Bug #92949 add auto_increment column as PK cause RBR replication inconsistent
Submitted: 25 Oct 2018 15:38 Modified: 26 Oct 2018 12:47
Reporter: Fungo Wang (OCA) Email Updates:
Status: Verified Impact on me:
None 
Category:MySQL Server: Row Based Replication ( RBR ) Severity:S3 (Non-critical)
Version:5.6.42, 5.7.24, 8.0.13 OS:Any
Assigned to: CPU Architecture:Any
Tags: auto_increment, pk, RBR

[25 Oct 2018 15:38] Fungo Wang
Description:
This issue comes from one of our customers.
Under RBR replication, If a table without PK is concurrently updated, and an auto_increment column is added to this table as PK after a while of updating. The table on master and slave will be inconsistent with each other.

How to repeat:
A simple repeatable testcase as follow:

```
--source include/master-slave.inc

## Use two concurrent connecitons on master
## Insert in each connection, and make sure the insert order is different
## from commit order.

connect(conn1,localhost,root,,test,$MASTER_MYPORT,);
connect(conn2,localhost,root,,test,$MASTER_MYPORT,);

connection conn1;
create table t1(tid int, name varchar(30), index idx_tid(tid)) engine=InnoDB;

## conn1 insert first
begin;
insert into t1 values (1, 'fun');

## conn2 insert later, but commit first
connection conn2;
begin;
insert into t1 values (2, 'go');
commit;

## but conn1 commit later
connection conn1;
commit;

## check what we have on master and slave
connection master;
select * from t1;

--sync_slave_with_master
connection slave;
select * from t1;

## the above shows records on M and S are in different order

## add a auto_increment column as PK
connection master;
alter table t1 add column id int not null auto_increment primary key;

select * from t1;
checksum table t1;

--sync_slave_with_master
connection slave;
select * from t1;
checksum table t1;

## the above show records on M and S are different now

## do some delete
## we delete 'fun' record on master
connection master;
delete from t1 where name = 'fun';

select * from t1;

--sync_slave_with_master
## but on slave 'go' record is deleted
connection slave;
select * from t1;

## cleanup
connection master;
drop table t1;
--sync_slave_with_master

disconnect conn1;
disconnect conn2;
```

both master and slave with this conf:

```
--gtid-mode=on --enforce-gtid-consistency --log-bin --log-slave-updates --binlog_format=row
```

Suggested fix:
I think there are 2 points that cause this inconsistency.

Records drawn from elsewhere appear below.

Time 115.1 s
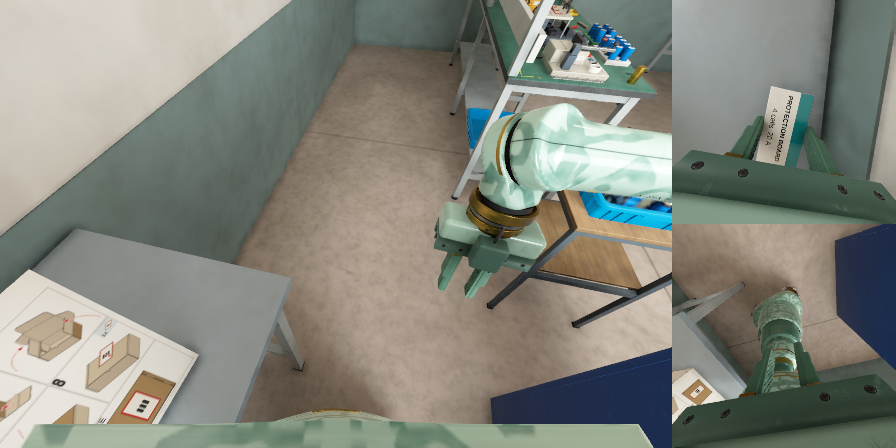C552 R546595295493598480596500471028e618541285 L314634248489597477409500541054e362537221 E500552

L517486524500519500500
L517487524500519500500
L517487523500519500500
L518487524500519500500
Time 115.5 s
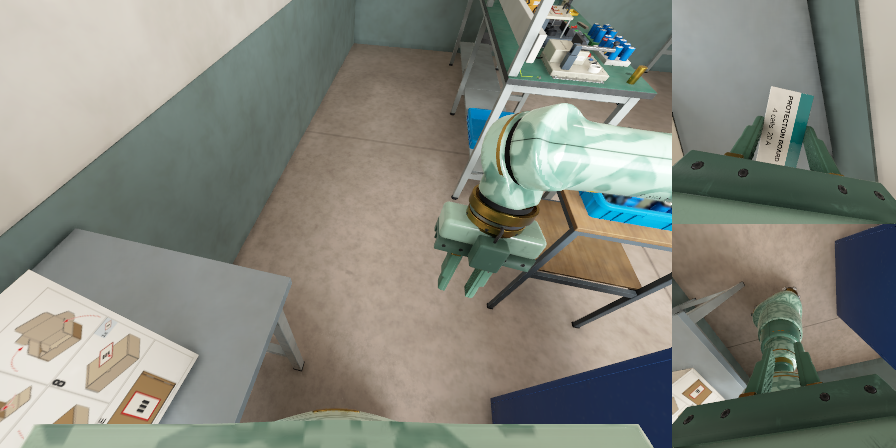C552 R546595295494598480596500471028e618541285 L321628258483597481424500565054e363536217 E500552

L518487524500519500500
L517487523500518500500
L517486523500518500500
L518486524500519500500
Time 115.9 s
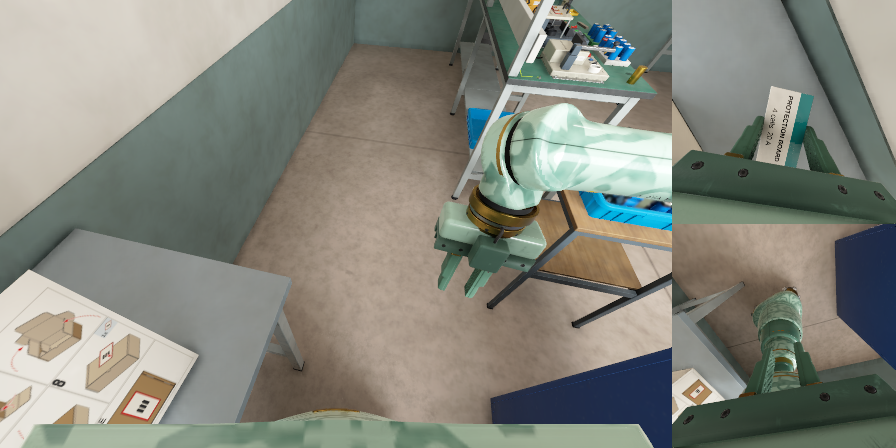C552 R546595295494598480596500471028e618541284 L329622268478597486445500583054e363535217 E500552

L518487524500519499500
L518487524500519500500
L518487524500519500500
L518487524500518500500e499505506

1. For table without PK, the internal cluster index is ordered as insert order. In the above scenario, master and slave have different order, so the data is organized in different order, which is not a big deal in normal case. 
But when the auto_incremental column is added, and PK is create on this column, the whole table is rebuild. The auto_increment value is assigned monotonically increasing, corresponding to the internal cluster index order. So the same auto_increment PK value mapped to different business data.

2. For RBR replication, if PK exists, Update/Delete row lookup is based on PK values, they other columns are not considered, as long as we can fetch data from engine according PK.

I'm not sure whether this is a bug or incorrect usage of MySQL.
But I think we can do some improvements to the RBR row lookup logic, if we found match PK, but they other fields are mismatching, an error or warning should be emitted in error log to notify user about such inconsistency.
[26 Oct 2018 12:47] MySQL Verification Team
Hello Fungo Wang,

Thank you for the report and test case.
Observed with 5.7.24/8.0.13 build.

regards,
Umesh
[5 Nov 2018 11:52] Sven Sandberg
Posted by developer:
 
Workaround:

    # Instead of ALTER TABLE t ADD COLUMN
    # c INT NOT NULL AUTO_INCREMENT PRIMARY KEY:

    ALTER TABLE t ADD COLUMN c INT NOT NULL;
    SET @c = 0;
    UPDATE t SET c = (@c := @c + 1);
    ALTER TABLE t ADD PRIMARY KEY(c);
    ALTER TABLE t CHANGE c c INT NOT NULL AUTO_INCREMENT;

The update will generate row events, so slave will apply this deterministically.